Rails Under My Back, Jeffery Renard Allen (Graywolf, October 20)

If you’re going to read a big book this month, forget the million-dollar darlings of big publishing and instead immerse yourself in Rails Under My Back, the debut novel of Jeffery Renard Allen — now reissued, 15 years after its first appearance. It tells the story of two postwar black families in a prose that searches for and finds a distinct, idiomatic music. And it somehow brings together Ralph Ellison, Henry Roth, and Dostoevsky.

Nonfiction

M Train, Patti Smith, (Knopf, October 6)

It’s been five years since Smith won the National Book Award for Just Kids, although it hardly seems that way for those who have read and reread it ever since. Smith’s new book, M Train, which she calls “a roadmap to her life,” and which looks achingly at her many travels and beloved works of art and literature, will almost certainly beckon her readers back for more.

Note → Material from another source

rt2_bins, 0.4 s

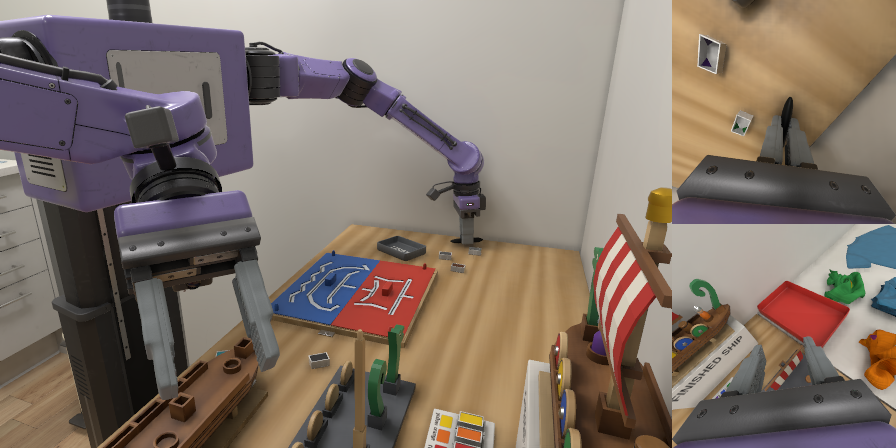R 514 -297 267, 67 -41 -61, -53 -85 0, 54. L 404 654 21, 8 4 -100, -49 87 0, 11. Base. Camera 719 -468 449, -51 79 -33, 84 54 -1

Empire of Self: A Life of Gore Vidal, Jay Parini (Doubleday, October 13)

One of the year’s most important literary biographies examines one of American postwar literature’s grandest writers and personalities. As the bumper sticker said: “You’ll get more with Gore.”

Looking at Pictures, Robert Walser, trans. Susan Bernofsky, Lydia Davis, Christopher Middleton (New Directions/Christine Burgin, October 20)

A veiled ars poetica by one the greatest writers of the 20th century, this tiny book could eliminate entire libraries that try to explain “how to read a picture.”

Hunger Makes Me a Modern Girl: A Memoir, Carrie Brownstein (Riverhead, October 27)

The life of Brownstein — actor, riot grrrl icon, member of arguably the world’s greatest band — is always of interest to her many fans, who can now add “skilled memoirist” to her list of accomplishments.

The Givenness of Things: Essays, Marilynne Robinson (FSG, October 27)

These essays from perhaps America’s greatest novelist blend the theoretical sophistication of a philosopher with a preacher’s ability to prevail upon the spirit — and it’s all brought together with the essayistic repose of Emerson.